Dear Plunger,

You are my deputy in the wild, wild rest room, BAE of the bathroom and the savior in sudstown. We go a long way back and I look forward to continuing our selfishly beneficial relationship.

I have always had a morbid fascination with you and your kind. I’ll admit that I was not a fan of your cousin the standard plunger. He’s let me down one time too many with his less than stellar work ethic. It just seems that when he’s at work, his heart isn’t really into it, you know? It’s like the feeling you have when you’re eating a gluten free cupcake: you’re eating it cause you had to and not because you actually wanted to.

Then, I met you, Mr. Double. You’re just fantastic. We’ve been through quite a few harrowing moments together. Even after all of these years, I still look out for you when entering the true man cave.

 Most people may shy away from you and any discussion about you; they shouldn’t. In fact, I propose that it’s foolish NOT to consider your importance. You should be the second thing a person brings into their household, after their popcorn popper. There was a time when I was that foolish and, oh boy, did I regret it.

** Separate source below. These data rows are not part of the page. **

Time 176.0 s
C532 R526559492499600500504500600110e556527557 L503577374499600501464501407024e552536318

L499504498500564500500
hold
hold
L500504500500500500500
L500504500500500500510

The sound of the trees swaying in the warm breeze was like a soft white noise overlay to an orchestra of laughter and sandal claps. The pitter-patter of rain drops eventually drowned out what was, initially, a lovely summer day. We escaped from the liquid blanket and retreated home for some pizza and water (yeah, I still don’t really have soda/pop at my house).

What followed changed my life forever.

A wooden spoon can mix a great soup. A wooden spoon can be a pretty decent makeshift baseball bat or an oar for dainty people. Your job, though, is WAY out of its league. Unfortunately for me, I had not yet moved you in. Even more unfortunately for the wooden spoon, I had moved him in. The look on my friends face after losing, what I imagine, was a battle of epic proportion will serve as a reminder of my slip of mind.

Walking back home from Walgreens with you, a bucket, Pinesol cleaner, I recognized how vital you were to not only the bathroom ecosystem but to a person’s own nerves. My appreciation for you was renewed and a great lesson was learned. My only regret is that it came at the price of a decent spoon and Ikea bath mat.

Month’s later, I stood face to face with the great pearl bowl in my girlfriend’s house, alone without your company. Remembering this moment, I chose not to repeat history and, instead, waited; mostly to keep my own dignity but also because her spoons were much too far away.

Thank you for saving me again and again and again, ol’ pal.

Flushfully yours,

Adriel

*In loving memory of Pops; my real life deputy and friend.